While there was a certain amount of clamour around 3D – not least because James Cameron was in town – there is no doubt that IBC’s hottest topic this year was multi-screening.

While there was a certain amount of clamour around 3D – not least because James Cameron was in town – there is no doubt that IBC’s hottest topic this year was multi-screening. No-one can argue about the consumer demand, because it is happening already: we are all using laptops, smartphones or iPads while watching television.
 The debate came around how we can make money out of it. For keynote speaker Joanna Shields of Facebook it was all about building brands. Grown-up cartoon show Family Guy has close to 40 million fans on Facebook. Motoring show Top Gear’s website gets a third of its hits as links from its Facebook page.
 Perhaps the most interesting point Shields made was that Facebook is working with Mediaset on a “social EPG”, a new way to drive discovery of content through recommendations from like-minded people. “We are shifting from the wisdom of crowds to the wisdom of friends,” she said.
 Fru Hazlitt of ITV in the UK called for more ingenuity in the way that second screen content is developed. “It’s about taking the power of the traditional and combining it with the power of the new,” she said.

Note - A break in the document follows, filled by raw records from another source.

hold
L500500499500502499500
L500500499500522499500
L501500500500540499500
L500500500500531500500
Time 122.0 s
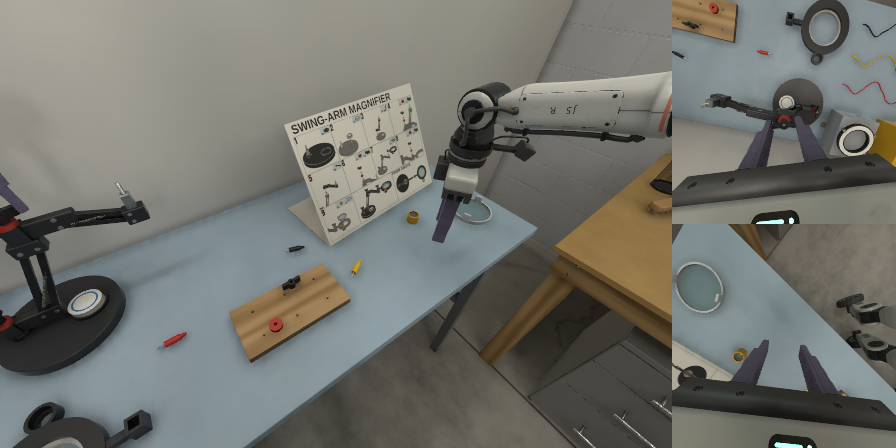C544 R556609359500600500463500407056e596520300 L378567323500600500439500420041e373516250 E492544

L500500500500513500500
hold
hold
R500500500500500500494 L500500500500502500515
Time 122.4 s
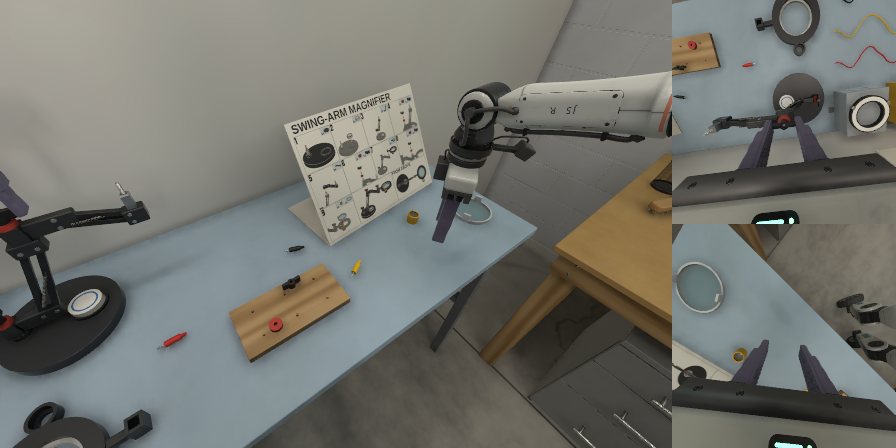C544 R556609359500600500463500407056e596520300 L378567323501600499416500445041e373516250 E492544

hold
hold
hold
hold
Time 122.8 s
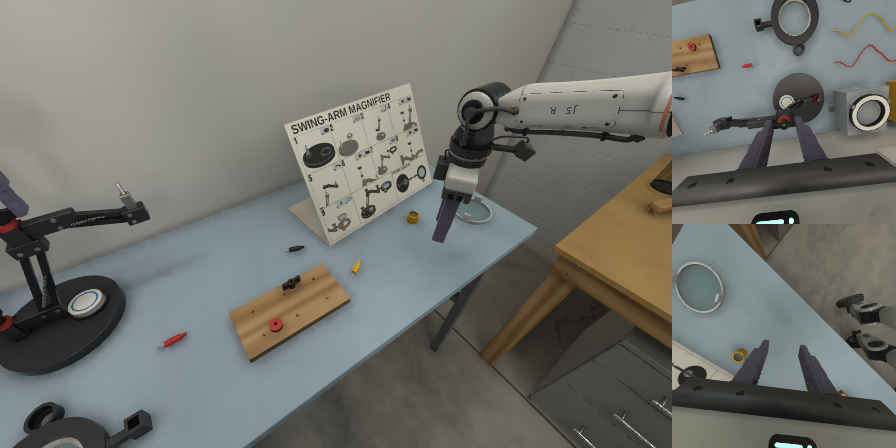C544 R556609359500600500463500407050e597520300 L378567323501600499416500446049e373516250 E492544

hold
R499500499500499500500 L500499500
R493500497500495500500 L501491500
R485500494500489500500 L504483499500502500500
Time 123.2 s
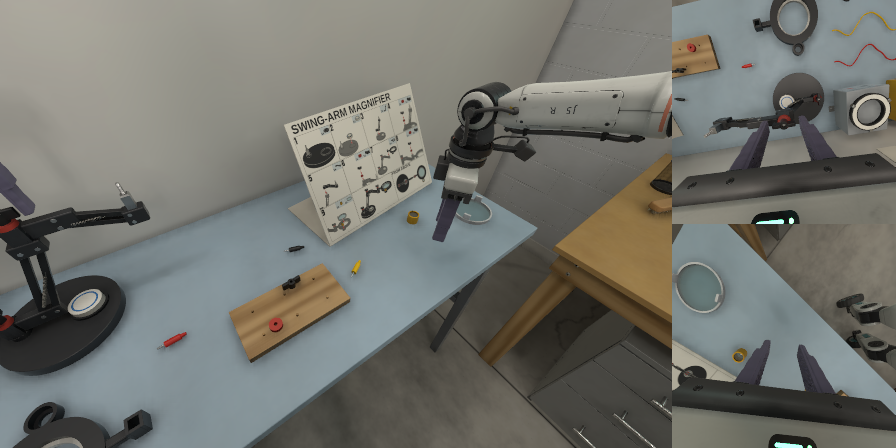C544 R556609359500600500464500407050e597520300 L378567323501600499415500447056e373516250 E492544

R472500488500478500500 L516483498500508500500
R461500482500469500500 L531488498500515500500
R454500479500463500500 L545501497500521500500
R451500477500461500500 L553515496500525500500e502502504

 But it does call for innovative thinking. Evan Krauss of Shazam admitted that simple behind the scenes additional content “is a bit lame… there are a lot more interesting deals to be done.” He also said that TV networks tend to be “slow and uncreative,” adding that most advertisers are reluctant to spend money yet on second screen applications.For broadcasters and media companies, then, the message is clear.

We have to be ready to deliver interesting and immersive content to multiple screens to retain control of the audience. But as no-one has yet worked out what that content needs to be if it is going to make money, we have to be prepared for the unknown.